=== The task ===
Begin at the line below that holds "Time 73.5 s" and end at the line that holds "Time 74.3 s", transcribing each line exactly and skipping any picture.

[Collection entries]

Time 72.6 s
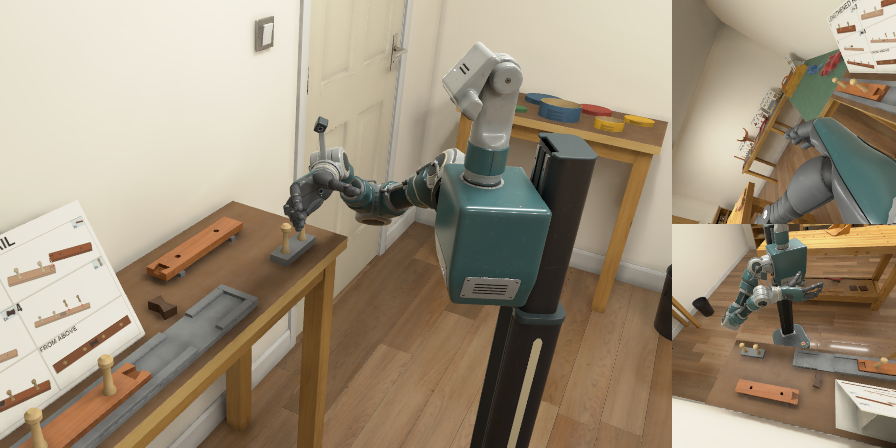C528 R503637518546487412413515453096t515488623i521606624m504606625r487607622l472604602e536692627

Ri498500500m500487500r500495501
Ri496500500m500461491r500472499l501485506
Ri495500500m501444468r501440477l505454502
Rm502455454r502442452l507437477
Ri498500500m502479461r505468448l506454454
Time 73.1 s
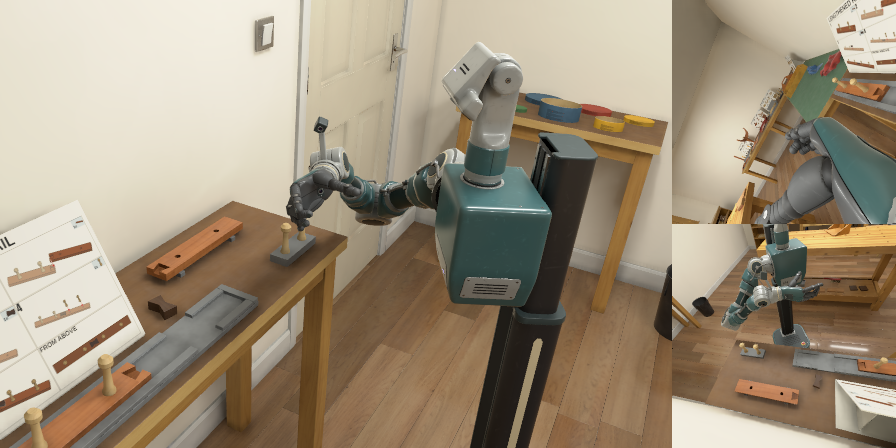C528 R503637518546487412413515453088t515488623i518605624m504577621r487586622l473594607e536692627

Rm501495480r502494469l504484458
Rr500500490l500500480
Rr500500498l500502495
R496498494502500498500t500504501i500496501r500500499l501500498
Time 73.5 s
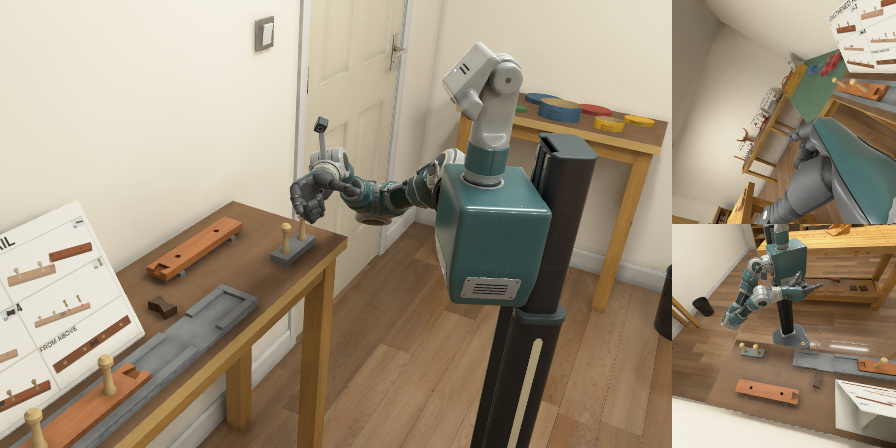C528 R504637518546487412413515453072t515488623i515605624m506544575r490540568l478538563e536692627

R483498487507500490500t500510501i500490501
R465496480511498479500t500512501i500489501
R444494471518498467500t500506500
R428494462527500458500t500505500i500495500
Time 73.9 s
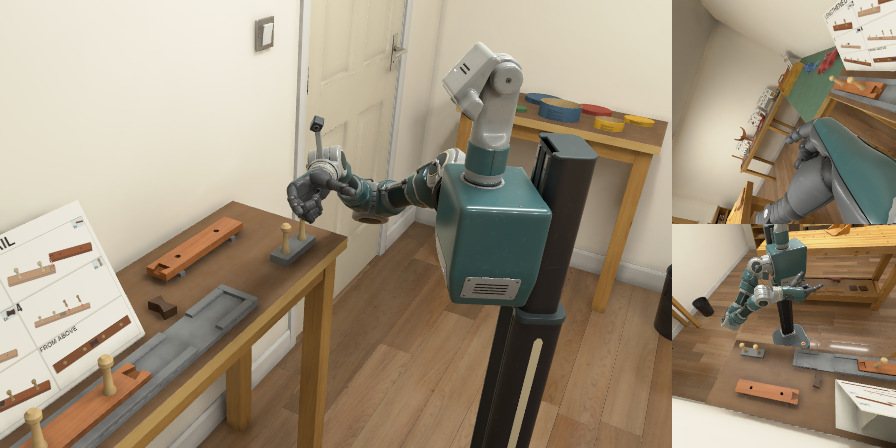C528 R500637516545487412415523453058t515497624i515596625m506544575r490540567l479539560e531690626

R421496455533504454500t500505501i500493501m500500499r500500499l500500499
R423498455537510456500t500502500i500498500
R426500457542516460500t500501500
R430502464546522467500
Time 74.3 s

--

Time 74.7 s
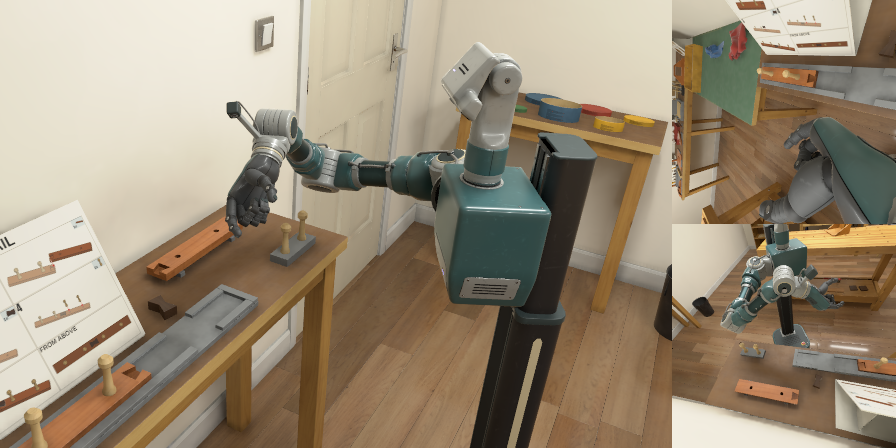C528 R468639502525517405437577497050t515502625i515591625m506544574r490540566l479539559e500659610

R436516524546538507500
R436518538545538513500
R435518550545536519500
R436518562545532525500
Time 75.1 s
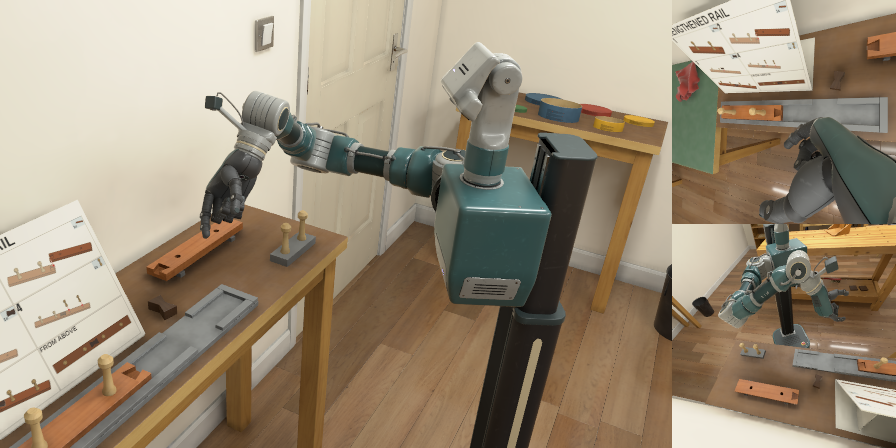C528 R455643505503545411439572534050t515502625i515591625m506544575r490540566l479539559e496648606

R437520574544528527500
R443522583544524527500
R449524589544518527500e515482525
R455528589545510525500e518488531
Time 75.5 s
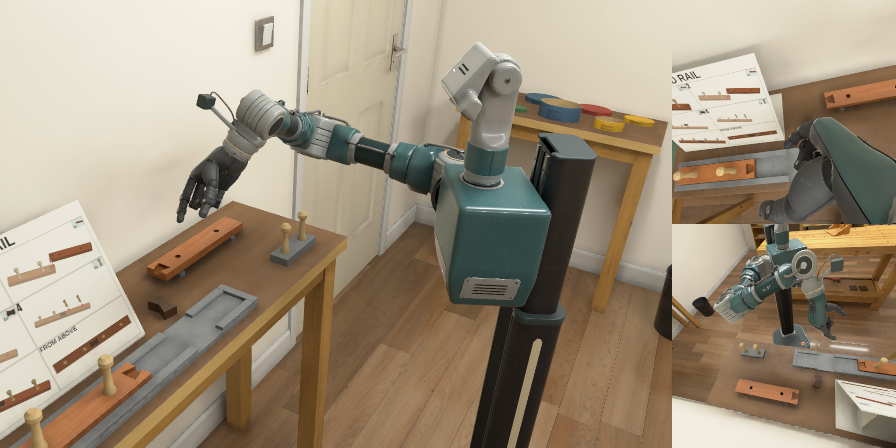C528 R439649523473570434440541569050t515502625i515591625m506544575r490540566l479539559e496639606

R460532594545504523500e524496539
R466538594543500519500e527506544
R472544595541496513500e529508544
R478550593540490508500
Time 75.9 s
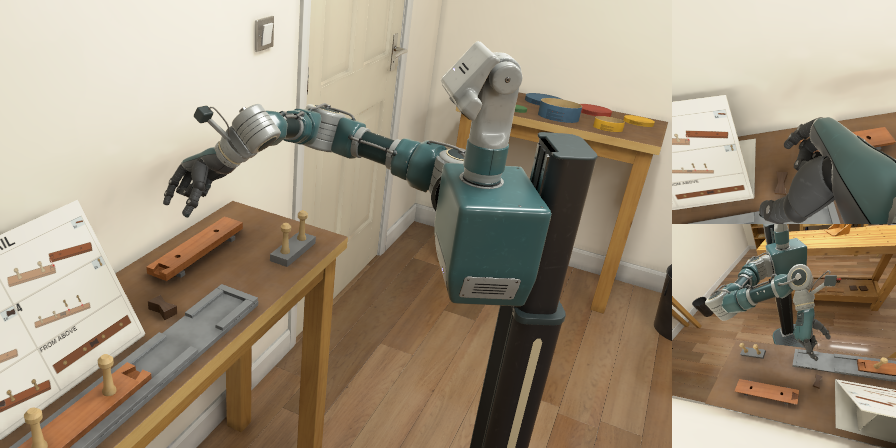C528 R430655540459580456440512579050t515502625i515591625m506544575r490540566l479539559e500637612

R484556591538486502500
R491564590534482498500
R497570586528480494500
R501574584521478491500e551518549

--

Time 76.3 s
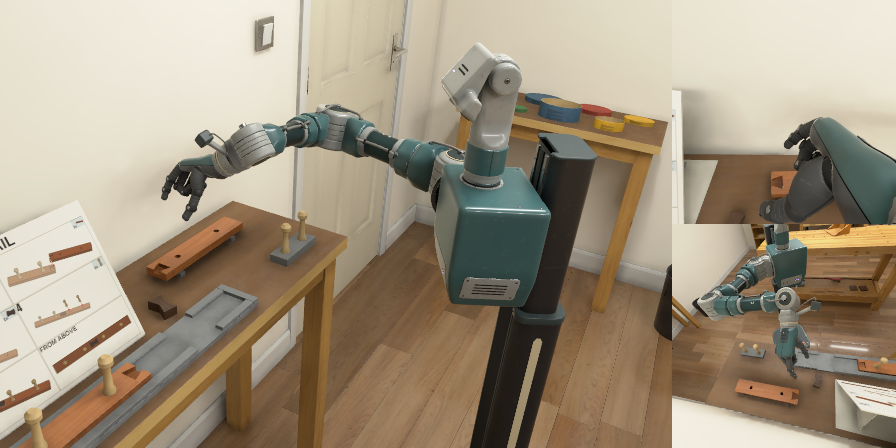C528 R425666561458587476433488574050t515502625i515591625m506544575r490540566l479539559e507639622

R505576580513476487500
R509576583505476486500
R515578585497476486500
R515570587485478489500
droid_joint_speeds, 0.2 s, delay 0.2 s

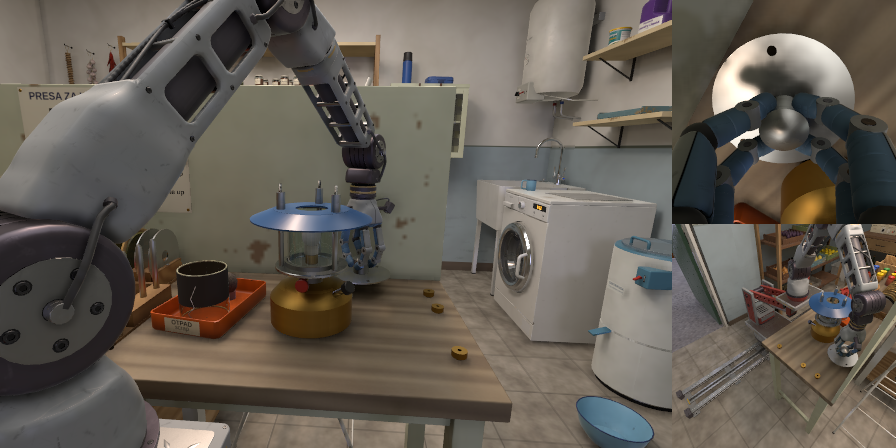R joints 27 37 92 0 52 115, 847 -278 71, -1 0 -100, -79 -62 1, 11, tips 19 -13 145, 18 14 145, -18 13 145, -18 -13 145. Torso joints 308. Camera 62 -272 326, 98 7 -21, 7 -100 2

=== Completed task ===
Time 73.5 s
C528 R504637518546487412413515453072t515488623i515605624m506544575r490540568l478538563e536692627

R483498487507500490500t500510501i500490501
R465496480511498479500t500512501i500489501
R444494471518498467500t500506500
R428494462527500458500t500505500i500495500
Time 73.9 s
C528 R500637516545487412415523453058t515497624i515596625m506544575r490540567l479539560e531690626

R421496455533504454500t500505501i500493501m500500499r500500499l500500499
R423498455537510456500t500502500i500498500
R426500457542516460500t500501500
R430502464546522467500
Time 74.3 s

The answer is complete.